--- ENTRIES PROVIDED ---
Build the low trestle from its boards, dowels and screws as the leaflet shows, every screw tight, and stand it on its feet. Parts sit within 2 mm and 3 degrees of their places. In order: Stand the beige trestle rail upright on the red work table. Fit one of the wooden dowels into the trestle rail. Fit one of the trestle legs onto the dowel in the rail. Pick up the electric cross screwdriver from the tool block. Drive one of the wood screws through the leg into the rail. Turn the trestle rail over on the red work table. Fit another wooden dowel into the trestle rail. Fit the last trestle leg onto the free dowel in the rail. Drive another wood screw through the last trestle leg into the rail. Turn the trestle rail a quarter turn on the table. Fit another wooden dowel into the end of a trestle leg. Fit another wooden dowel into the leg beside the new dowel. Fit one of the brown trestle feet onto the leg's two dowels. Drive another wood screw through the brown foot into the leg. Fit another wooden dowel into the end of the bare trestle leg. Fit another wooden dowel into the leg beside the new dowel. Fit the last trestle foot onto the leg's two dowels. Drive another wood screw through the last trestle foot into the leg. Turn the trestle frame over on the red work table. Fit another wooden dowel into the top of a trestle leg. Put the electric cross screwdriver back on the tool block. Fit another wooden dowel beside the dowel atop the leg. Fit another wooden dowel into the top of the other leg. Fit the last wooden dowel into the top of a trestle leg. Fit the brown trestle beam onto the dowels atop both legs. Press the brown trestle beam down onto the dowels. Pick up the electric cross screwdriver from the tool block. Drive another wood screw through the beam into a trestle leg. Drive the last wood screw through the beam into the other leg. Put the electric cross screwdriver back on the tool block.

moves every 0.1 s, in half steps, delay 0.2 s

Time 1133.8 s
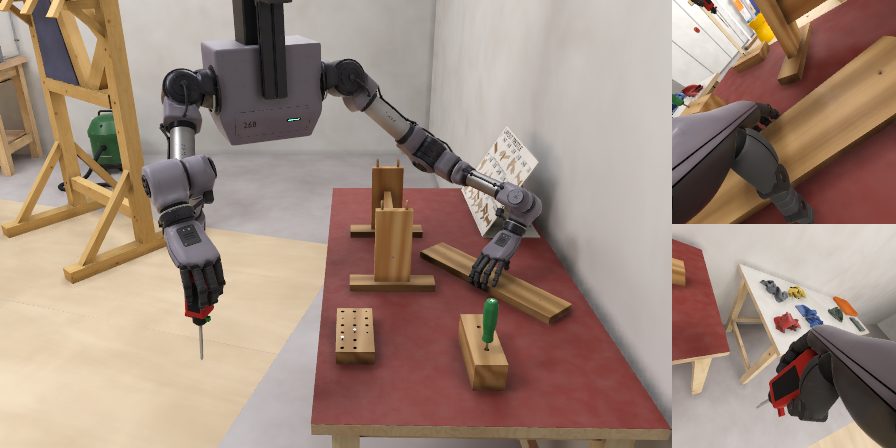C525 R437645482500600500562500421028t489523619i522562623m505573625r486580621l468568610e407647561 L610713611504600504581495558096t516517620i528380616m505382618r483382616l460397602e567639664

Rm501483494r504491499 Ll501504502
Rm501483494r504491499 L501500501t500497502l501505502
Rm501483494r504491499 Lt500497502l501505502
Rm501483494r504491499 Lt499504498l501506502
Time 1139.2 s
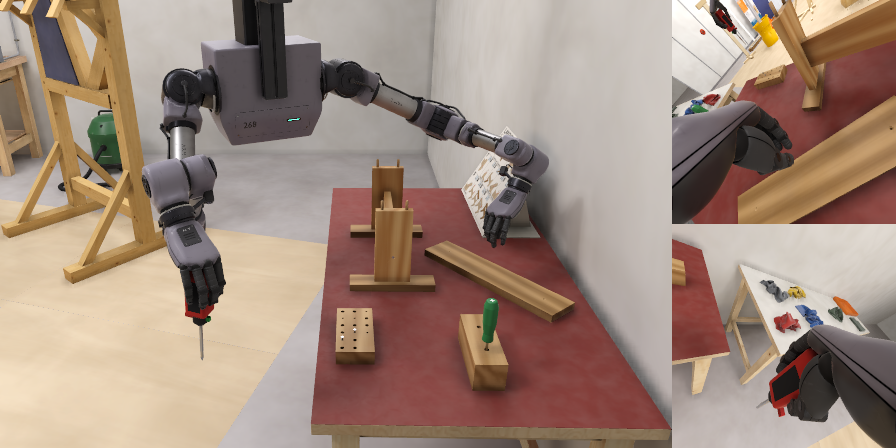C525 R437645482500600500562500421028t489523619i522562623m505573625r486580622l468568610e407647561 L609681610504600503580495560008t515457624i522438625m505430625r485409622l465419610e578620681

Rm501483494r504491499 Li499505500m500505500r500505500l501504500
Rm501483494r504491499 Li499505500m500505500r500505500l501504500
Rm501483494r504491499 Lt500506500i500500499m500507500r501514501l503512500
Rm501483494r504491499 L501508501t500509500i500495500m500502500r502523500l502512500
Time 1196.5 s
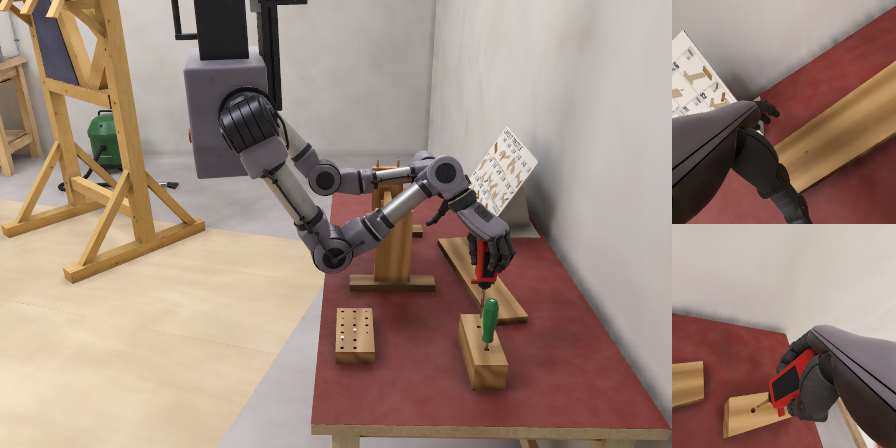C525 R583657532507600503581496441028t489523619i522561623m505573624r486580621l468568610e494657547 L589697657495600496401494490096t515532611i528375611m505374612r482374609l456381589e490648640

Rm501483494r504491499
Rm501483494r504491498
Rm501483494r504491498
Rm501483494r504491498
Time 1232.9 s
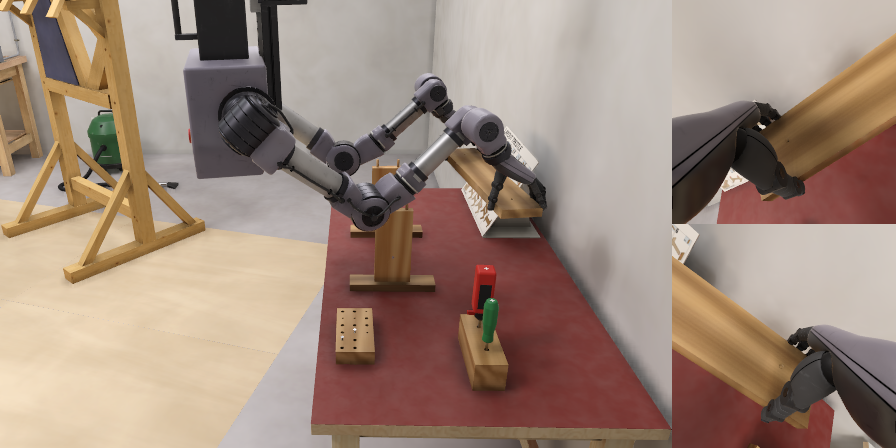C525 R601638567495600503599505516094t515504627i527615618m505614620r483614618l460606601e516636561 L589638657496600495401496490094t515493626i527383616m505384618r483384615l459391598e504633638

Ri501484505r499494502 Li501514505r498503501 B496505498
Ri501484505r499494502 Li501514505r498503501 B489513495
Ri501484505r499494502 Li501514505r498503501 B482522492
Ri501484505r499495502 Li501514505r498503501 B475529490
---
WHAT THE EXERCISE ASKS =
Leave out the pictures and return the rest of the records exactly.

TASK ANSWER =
Build the low trestle from its boards, dowels and screws as the leaflet shows, every screw tight, and stand it on its feet. Parts sit within 2 mm and 3 degrees of their places. In order: Stand the beige trestle rail upright on the red work table. Fit one of the wooden dowels into the trestle rail. Fit one of the trestle legs onto the dowel in the rail. Pick up the electric cross screwdriver from the tool block. Drive one of the wood screws through the leg into the rail. Turn the trestle rail over on the red work table. Fit another wooden dowel into the trestle rail. Fit the last trestle leg onto the free dowel in the rail. Drive another wood screw through the last trestle leg into the rail. Turn the trestle rail a quarter turn on the table. Fit another wooden dowel into the end of a trestle leg. Fit another wooden dowel into the leg beside the new dowel. Fit one of the brown trestle feet onto the leg's two dowels. Drive another wood screw through the brown foot into the leg. Fit another wooden dowel into the end of the bare trestle leg. Fit another wooden dowel into the leg beside the new dowel. Fit the last trestle foot onto the leg's two dowels. Drive another wood screw through the last trestle foot into the leg. Turn the trestle frame over on the red work table. Fit another wooden dowel into the top of a trestle leg. Put the electric cross screwdriver back on the tool block. Fit another wooden dowel beside the dowel atop the leg. Fit another wooden dowel into the top of the other leg. Fit the last wooden dowel into the top of a trestle leg. Fit the brown trestle beam onto the dowels atop both legs. Press the brown trestle beam down onto the dowels. Pick up the electric cross screwdriver from the tool block. Drive another wood screw through the beam into a trestle leg. Drive the last wood screw through the beam into the other leg. Put the electric cross screwdriver back on the tool block.

moves every 0.1 s, in half steps, delay 0.2 s

Time 1133.8 s
C525 R437645482500600500562500421028t489523619i522562623m505573625r486580621l468568610e407647561 L610713611504600504581495558096t516517620i528380616m505382618r483382616l460397602e567639664

Rm501483494r504491499 Ll501504502
Rm501483494r504491499 L501500501t500497502l501505502
Rm501483494r504491499 Lt500497502l501505502
Rm501483494r504491499 Lt499504498l501506502
Time 1139.2 s
C525 R437645482500600500562500421028t489523619i522562623m505573625r486580622l468568610e407647561 L609681610504600503580495560008t515457624i522438625m505430625r485409622l465419610e578620681

Rm501483494r504491499 Li499505500m500505500r500505500l501504500
Rm501483494r504491499 Li499505500m500505500r500505500l501504500
Rm501483494r504491499 Lt500506500i500500499m500507500r501514501l503512500
Rm501483494r504491499 L501508501t500509500i500495500m500502500r502523500l502512500
Time 1196.5 s
C525 R583657532507600503581496441028t489523619i522561623m505573624r486580621l468568610e494657547 L589697657495600496401494490096t515532611i528375611m505374612r482374609l456381589e490648640

Rm501483494r504491499
Rm501483494r504491498
Rm501483494r504491498
Rm501483494r504491498
Time 1232.9 s
C525 R601638567495600503599505516094t515504627i527615618m505614620r483614618l460606601e516636561 L589638657496600495401496490094t515493626i527383616m505384618r483384615l459391598e504633638

Ri501484505r499494502 Li501514505r498503501 B496505498
Ri501484505r499494502 Li501514505r498503501 B489513495
Ri501484505r499494502 Li501514505r498503501 B482522492
Ri501484505r499495502 Li501514505r498503501 B475529490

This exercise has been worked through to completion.